The code includes functions for accessing and processing the image dataset. It loads the images, detects faces using Haar cascades, crops and resizes the detected regions of interest, and assigns class labels to the images. The processed images and their corresponding labels are stored in a list for further analysis.

This code performs driver drowsiness detection using a deep learning model. Here's a summary of the code:

1. The code starts by defining two functions: face_for_yawn() and get_data(). face_for_yawn() detects faces in the "yawn" and "no_yawn" image categories using OpenCV, resizes the detected regions of interest to 145x145 pixels, and stores the resized image arrays along with their class labels in a list called yaw_no. get_data() reads in driver drowsiness detection images from a specified directory, resizes each image array to 145x145 pixels, and appends it with its corresponding class label to a list called data. The function returns the data list containing all the resized images with their corresponding class labels for all the images in the specified directory.
2. The append_data() function combines the yaw_no list (obtained from face_for_yawn()) with the data list (obtained from get_data()) using the extend() method. This creates a single dataset that contains both yawning and non-yawning face images, along with open and closed eye images.
3. The code then creates feature and label lists from the combined dataset. The features are extracted from the dataset and stored in the X list, while the labels are stored in the y list.
4. The feature array X is reshaped to be compatible with the input shape of the deep learning model. It is reshaped to have dimensions (-1, 145, 145, 3), where -1 represents the number of samples, 145x145 represents the image size, and 3 represents the number of color channels (RGB).
5. The labels y are one-hot encoded using scikit-learn's LabelBinarizer to convert them into a binary matrix representation.
6. The data is split into training and testing sets using the train_test_split() function from scikit-learn. The training set comprises 70% of the data, while the testing set comprises 30%.
7. The code then defines a deep learning model using the Keras Sequential API. The model consists of multiple convolutional layers with ReLU activation and max-pooling layers. The output from the convolutional layers is flattened, followed by a dropout layer to prevent overfitting. The model ends with several dense layers with ReLU activation, and a softmax output layer with 4 units corresponding to the 4 classes. The model is compiled with categorical cross-entropy loss, accuracy metric, and the Adam optimizer.
8. Data augmentation is performed using the ImageDataGenerator class from Keras. Augmentation techniques such as rescaling, zooming, horizontal flipping, and rotation are applied to the training data.
9. The model is trained using the fit() function. The training data is passed through the train_generator, and the testing data is passed through the test_generator. The model is trained for 50 epochs.

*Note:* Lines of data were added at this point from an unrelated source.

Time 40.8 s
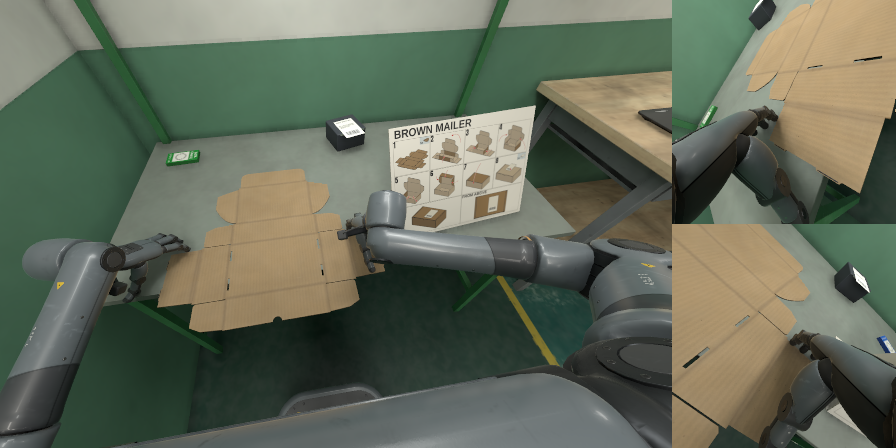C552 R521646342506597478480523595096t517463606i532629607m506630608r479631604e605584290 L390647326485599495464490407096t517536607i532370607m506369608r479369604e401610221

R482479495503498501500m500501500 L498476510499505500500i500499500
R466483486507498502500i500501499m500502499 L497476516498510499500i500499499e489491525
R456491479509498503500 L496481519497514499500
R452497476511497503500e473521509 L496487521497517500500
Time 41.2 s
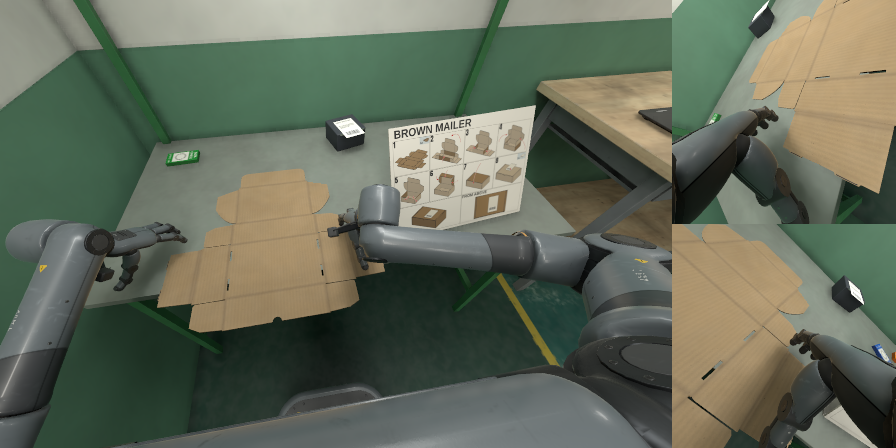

In summary, this code combines yawning and non-yawning face images with open and closed eye images to create a dataset for driver drowsiness detection. It then trains a deep learning model on this dataset using data augmentation techniques.

Results

The proposed driver drowsiness detection system was trained and evaluated on two datasets: YawDD and CEW. The maximum testing accuracy achieved on the YawDD dataset was 97.06%, and the maximum training accuracy achieved was 97.62%. The minimum training loss was 0.0628, and the minimum testing loss was 0.0755. The trained model was also evaluated on test images and the accuracy was found to be 96.02% and the loss was 0.1072.

Conclusion

1. Accuracy ( Training vs Testing) Plot

2. Loss ( Training vs Testing) Plot

List of Dependencies

1. requests
2. IPython
3. numpy
4. pandas
5. os
6. cv2 (OpenCV)
7. opendatasets
8. matplotlib
9. sklearn
10. tensorflow
11. keras
12. tabulate
13. playsound
14. google.colab
15. base64
16. visualkeras

Please make sure to install these dependencies before running the code to ensure that all the required packages are available.